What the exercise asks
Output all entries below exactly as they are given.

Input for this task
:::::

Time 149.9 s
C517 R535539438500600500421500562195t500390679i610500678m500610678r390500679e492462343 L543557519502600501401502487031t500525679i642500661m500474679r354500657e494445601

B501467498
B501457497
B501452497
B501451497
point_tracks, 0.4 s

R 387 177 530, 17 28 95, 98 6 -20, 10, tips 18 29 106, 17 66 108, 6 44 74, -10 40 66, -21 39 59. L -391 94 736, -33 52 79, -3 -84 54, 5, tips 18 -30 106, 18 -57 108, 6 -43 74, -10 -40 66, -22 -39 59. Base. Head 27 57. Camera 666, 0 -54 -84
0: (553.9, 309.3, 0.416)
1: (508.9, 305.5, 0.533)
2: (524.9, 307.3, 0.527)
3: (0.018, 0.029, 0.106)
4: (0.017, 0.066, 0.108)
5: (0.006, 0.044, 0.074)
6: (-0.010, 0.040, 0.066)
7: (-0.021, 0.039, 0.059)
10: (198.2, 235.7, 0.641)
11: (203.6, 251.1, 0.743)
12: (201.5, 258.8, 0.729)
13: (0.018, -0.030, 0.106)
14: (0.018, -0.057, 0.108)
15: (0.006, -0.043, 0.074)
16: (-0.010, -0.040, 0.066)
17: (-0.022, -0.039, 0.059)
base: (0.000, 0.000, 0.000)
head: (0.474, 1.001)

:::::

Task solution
Time 149.9 s
C517 R535539438500600500421500562195t500390679i610500678m500610678r390500679e492462343 L543557519502600501401502487031t500525679i642500661m500474679r354500657e494445601

B501467498
B501457497
B501452497
B501451497
point_tracks, 0.4 s

R 387 177 530, 17 28 95, 98 6 -20, 10, tips 18 29 106, 17 66 108, 6 44 74, -10 40 66, -21 39 59. L -391 94 736, -33 52 79, -3 -84 54, 5, tips 18 -30 106, 18 -57 108, 6 -43 74, -10 -40 66, -22 -39 59. Base. Head 27 57. Camera 666, 0 -54 -84
0: (553.9, 309.3, 0.416)
1: (508.9, 305.5, 0.533)
2: (524.9, 307.3, 0.527)
3: (0.018, 0.029, 0.106)
4: (0.017, 0.066, 0.108)
5: (0.006, 0.044, 0.074)
6: (-0.010, 0.040, 0.066)
7: (-0.021, 0.039, 0.059)
10: (198.2, 235.7, 0.641)
11: (203.6, 251.1, 0.743)
12: (201.5, 258.8, 0.729)
13: (0.018, -0.030, 0.106)
14: (0.018, -0.057, 0.108)
15: (0.006, -0.043, 0.074)
16: (-0.010, -0.040, 0.066)
17: (-0.022, -0.039, 0.059)
base: (0.000, 0.000, 0.000)
head: (0.474, 1.001)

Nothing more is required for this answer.